Naito Yoichi, Tsuchiya Satoshi, Ishihara Shinichi, Minato Koichi, Shitara Yoshinori, Takise Atsushi, Suga Tatsuo, Mogi Akira, Yamabe Katsumi, Saito Ryusei
Division of Thoracic Oncology, National Cancer Center Hospital East, Kashiwa, Chiba, Japan.
Am J Clin Oncol. 2008 Aug;31(4):340-4. doi: 10.1097/COC.0b013e318162f13b.
Although preexisting pulmonary fibrosis (PF) on chest radiograph is known to be a risk factor of gefitinib-related interstitial lung disease (ILD), the significance of PF detected by chest computed tomography (CT) on the development of gefitinib-related ILD has not been investigated sufficiently.
We reviewed 182 nonsmall cell lung cancer patients treated with gefitinib between July 2002 and March 2003. Chest radiographs and CT were taken in all patients periodically and reviewed by radiologists. PF was defined as ground-glass attenuation, consolidation, or reticular shadow without segmental distribution. Gefitinib-related ILD was defined as the acute respiratory failure developed during the course of gefitinib administration and lack of evidence for other cause of respiratory failure.
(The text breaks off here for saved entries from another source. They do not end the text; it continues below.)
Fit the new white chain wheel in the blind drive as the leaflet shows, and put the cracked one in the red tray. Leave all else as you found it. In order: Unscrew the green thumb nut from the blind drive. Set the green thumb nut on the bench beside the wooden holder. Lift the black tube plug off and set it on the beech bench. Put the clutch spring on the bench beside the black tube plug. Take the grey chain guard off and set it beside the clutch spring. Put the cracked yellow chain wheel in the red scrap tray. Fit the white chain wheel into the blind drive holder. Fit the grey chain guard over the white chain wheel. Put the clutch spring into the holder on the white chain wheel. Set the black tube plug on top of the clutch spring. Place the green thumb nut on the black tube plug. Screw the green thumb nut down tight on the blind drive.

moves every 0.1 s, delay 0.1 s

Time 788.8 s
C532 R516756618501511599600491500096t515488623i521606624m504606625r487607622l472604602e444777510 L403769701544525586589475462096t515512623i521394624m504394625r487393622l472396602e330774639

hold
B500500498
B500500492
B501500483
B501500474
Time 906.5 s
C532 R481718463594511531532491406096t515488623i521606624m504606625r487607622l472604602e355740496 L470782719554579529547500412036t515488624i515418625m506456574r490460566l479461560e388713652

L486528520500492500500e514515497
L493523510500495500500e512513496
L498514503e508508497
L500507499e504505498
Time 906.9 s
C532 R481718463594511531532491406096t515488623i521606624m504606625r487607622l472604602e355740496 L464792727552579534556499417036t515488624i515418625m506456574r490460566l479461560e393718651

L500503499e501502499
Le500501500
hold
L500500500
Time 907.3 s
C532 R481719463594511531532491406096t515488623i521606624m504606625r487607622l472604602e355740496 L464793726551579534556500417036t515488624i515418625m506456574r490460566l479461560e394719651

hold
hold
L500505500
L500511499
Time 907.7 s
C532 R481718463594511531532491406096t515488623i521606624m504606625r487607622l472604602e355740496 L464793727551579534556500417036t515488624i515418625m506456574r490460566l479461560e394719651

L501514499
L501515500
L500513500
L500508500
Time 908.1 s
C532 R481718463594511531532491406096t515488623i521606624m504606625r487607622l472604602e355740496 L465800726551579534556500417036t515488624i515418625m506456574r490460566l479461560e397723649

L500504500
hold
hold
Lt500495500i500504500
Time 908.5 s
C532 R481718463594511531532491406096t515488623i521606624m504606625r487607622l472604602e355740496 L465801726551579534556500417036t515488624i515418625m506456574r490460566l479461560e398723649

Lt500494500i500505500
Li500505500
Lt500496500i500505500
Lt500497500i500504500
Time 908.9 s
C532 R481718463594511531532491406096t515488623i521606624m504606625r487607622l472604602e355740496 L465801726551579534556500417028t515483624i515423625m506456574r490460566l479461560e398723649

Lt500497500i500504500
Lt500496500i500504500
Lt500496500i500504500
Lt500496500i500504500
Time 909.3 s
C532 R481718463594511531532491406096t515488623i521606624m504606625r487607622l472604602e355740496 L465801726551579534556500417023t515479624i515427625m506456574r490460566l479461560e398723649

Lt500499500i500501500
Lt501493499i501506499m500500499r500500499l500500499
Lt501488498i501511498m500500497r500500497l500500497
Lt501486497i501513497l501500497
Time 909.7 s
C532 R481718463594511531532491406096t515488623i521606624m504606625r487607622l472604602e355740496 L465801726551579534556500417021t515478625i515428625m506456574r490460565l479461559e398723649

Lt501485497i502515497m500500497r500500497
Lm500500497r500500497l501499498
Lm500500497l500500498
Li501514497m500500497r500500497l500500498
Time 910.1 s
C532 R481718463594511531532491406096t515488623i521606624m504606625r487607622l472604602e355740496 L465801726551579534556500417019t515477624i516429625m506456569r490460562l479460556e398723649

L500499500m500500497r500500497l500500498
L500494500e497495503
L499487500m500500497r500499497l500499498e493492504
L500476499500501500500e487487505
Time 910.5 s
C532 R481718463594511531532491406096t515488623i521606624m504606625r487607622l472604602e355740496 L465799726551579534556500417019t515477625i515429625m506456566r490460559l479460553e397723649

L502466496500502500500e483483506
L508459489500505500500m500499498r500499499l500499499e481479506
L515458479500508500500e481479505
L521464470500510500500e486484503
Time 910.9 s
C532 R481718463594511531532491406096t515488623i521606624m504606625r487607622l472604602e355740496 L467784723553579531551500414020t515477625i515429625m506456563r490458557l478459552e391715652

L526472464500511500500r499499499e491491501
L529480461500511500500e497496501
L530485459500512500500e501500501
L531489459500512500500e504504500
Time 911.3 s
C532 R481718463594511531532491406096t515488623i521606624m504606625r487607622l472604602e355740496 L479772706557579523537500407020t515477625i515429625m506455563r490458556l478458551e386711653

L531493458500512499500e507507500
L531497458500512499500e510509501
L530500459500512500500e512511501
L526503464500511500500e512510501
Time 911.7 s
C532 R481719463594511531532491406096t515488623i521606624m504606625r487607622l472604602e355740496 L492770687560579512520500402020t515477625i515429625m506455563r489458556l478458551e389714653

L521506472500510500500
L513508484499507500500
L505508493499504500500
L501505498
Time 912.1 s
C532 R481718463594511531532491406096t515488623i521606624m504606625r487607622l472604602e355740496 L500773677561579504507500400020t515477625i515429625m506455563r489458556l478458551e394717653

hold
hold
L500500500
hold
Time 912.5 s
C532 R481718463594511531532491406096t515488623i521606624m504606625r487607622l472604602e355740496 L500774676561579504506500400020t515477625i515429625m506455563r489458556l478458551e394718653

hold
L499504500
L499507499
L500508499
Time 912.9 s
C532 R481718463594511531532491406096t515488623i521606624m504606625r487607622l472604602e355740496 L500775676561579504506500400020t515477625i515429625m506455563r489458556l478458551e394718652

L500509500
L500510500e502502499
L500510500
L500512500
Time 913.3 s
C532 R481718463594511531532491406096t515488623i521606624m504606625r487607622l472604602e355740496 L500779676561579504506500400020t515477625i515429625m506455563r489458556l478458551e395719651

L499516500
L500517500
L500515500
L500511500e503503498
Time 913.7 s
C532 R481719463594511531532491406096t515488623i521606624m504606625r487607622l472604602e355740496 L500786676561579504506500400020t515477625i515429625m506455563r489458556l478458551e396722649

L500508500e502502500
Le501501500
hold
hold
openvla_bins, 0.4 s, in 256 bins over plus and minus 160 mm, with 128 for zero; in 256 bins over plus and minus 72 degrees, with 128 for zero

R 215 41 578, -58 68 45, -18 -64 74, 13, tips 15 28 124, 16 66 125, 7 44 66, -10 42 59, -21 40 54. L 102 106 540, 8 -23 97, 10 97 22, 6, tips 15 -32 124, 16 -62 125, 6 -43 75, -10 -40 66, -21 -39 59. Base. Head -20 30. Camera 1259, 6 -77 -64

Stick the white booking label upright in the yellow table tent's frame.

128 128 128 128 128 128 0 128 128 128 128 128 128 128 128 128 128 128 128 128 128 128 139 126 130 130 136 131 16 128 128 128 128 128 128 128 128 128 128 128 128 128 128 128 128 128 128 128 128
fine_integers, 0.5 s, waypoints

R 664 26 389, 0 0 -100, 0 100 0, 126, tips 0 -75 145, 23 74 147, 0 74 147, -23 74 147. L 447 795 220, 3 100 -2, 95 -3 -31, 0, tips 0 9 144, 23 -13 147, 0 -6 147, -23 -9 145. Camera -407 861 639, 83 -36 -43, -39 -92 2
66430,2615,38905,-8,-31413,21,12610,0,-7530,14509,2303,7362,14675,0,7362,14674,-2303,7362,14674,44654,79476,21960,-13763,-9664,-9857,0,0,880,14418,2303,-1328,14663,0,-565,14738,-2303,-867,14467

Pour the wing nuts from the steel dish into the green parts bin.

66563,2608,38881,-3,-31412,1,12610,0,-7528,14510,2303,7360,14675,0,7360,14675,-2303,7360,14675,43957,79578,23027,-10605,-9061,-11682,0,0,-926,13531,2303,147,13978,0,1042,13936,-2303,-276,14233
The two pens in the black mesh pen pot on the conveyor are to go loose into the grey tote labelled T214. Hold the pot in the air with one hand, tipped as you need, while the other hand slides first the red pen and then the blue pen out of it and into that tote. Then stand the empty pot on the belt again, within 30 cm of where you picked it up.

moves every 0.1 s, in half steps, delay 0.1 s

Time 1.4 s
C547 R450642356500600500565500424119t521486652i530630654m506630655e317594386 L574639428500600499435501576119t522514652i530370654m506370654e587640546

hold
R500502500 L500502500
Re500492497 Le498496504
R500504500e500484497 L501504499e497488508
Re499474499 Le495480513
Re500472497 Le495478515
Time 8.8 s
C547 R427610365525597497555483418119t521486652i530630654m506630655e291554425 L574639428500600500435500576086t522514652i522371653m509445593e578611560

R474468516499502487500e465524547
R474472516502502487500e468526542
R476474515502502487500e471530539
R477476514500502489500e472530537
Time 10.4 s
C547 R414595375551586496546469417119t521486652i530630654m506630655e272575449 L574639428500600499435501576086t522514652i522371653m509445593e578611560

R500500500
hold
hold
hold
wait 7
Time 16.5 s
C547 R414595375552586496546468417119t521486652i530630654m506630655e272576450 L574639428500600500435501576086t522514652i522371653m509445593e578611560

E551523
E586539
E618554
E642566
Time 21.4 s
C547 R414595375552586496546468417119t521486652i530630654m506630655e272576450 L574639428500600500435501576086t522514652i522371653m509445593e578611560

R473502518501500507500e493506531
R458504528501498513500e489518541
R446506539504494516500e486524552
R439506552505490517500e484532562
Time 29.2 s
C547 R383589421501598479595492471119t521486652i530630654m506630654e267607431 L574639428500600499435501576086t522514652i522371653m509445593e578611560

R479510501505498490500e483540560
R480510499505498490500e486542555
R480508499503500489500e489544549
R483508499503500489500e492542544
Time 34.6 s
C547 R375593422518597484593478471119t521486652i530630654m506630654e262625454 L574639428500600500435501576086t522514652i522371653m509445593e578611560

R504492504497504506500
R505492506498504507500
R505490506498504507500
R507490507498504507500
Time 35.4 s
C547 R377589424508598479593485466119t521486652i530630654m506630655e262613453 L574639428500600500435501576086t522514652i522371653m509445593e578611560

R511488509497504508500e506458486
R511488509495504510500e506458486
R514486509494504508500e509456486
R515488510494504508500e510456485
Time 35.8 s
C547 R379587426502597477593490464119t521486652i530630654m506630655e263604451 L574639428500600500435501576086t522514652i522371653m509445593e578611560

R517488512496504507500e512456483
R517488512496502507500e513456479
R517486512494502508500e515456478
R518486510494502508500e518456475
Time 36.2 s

Expected risk factors for gefitinib-related ILD were evaluated in multivariate analysis.
There were 15 patients with PF. Nine PF were detected on both chest radiograph and chest CT, and 6 on only chest CT. Twelve patients (6.6%) developed ILD during the course of gefitinib monotherapy and 4 died of it. Univariate and multivariate analyses showed that PF detected on chest radiograph was found to be the only significant risk factor for developing ILD (32.2, P < 0.001). Preexisting fibrosis diagnosed on chest CT but not apparent on chest radiograph was not significantly correlated with ILD.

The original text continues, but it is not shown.